Liquidation can take two forms, either voluntary or compulsory:
1 – Creditors Voluntary Liquidation (CVL) is a decision made by the directors and shareholders to liquidate the company. A licensed insolvency practitioner is appointed by the directors who then sells the assets of the company and pays the remaining funds to the creditors. This is a very much simplified summary of the process but although this is properly regulated by the court it can be a relatively quick process and can give a very quick relief to the directors from the pressures of a failing company.
Leonard James & Co can advise you on choosing a liquidator who we know will be sympathetic to the issues which the directors face and we work with you to ensure that any personal liabilities are minimised. Many clients find this to be one of our most valuable services.
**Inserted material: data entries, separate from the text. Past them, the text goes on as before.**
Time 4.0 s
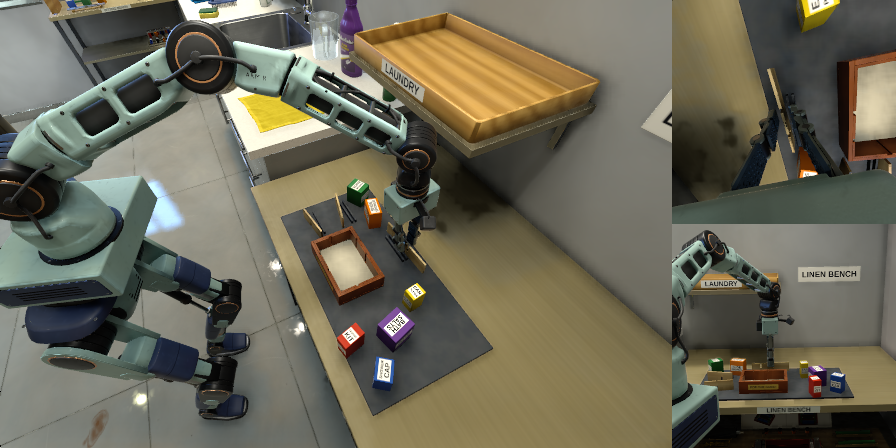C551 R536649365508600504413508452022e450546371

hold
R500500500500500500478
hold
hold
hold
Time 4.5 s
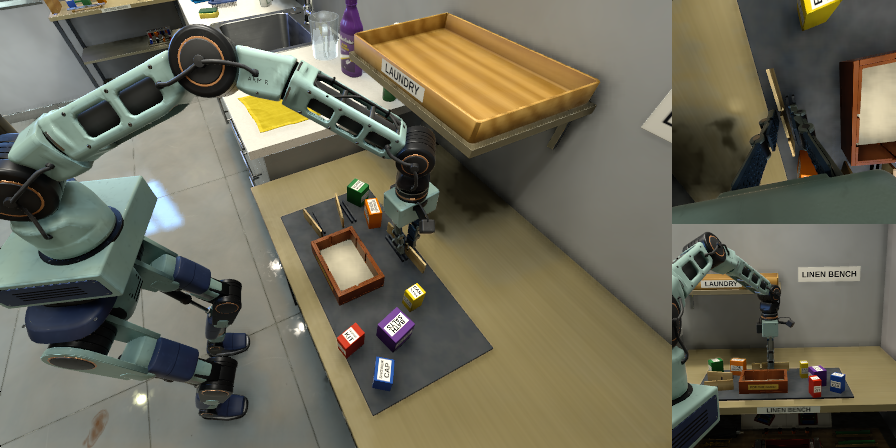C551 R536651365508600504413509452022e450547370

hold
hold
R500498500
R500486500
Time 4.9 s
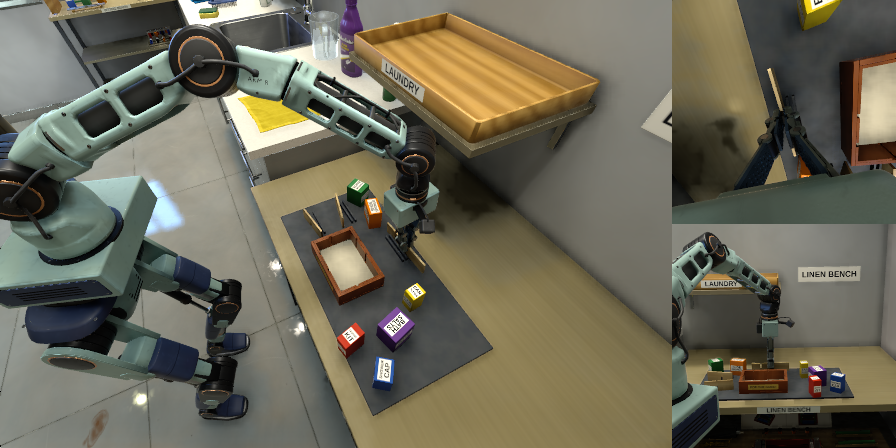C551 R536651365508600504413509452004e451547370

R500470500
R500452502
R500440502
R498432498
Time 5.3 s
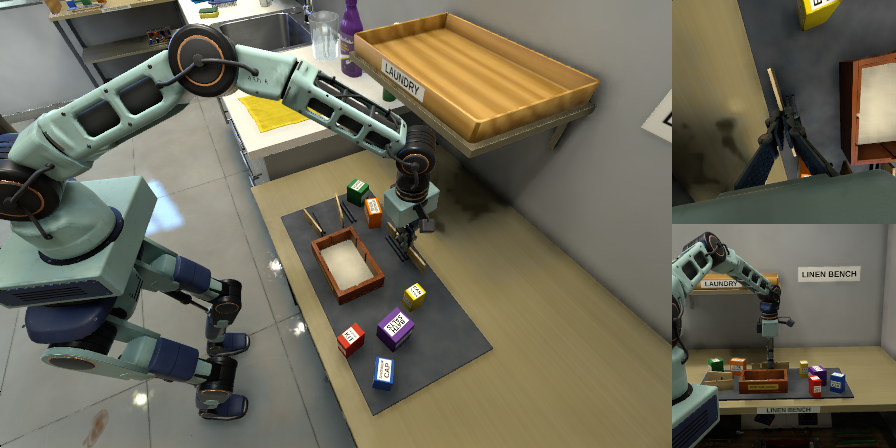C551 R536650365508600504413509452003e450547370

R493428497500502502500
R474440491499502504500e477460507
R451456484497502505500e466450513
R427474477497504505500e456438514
2 - Compulsory liquidation is a process determined by the court at the behest of a creditor. Compulsory liquidation is most commonly a result of action taken by the government agencies to recover either VAT or PAYE though it can be initiated by anyone who you owe money to. The creditor applies to the court for the company to be would up, and if the court approves this the court will appoint a liquidator.
A court appointed liquidator, which may sometimes be the official receiver, will look very closely at the actions of the officers of the company and in some circumstances, such as in mishandling of PAYE, the directors may become personally liable. Allowing a company to go into compulsory liquidation should be avoided at all costs.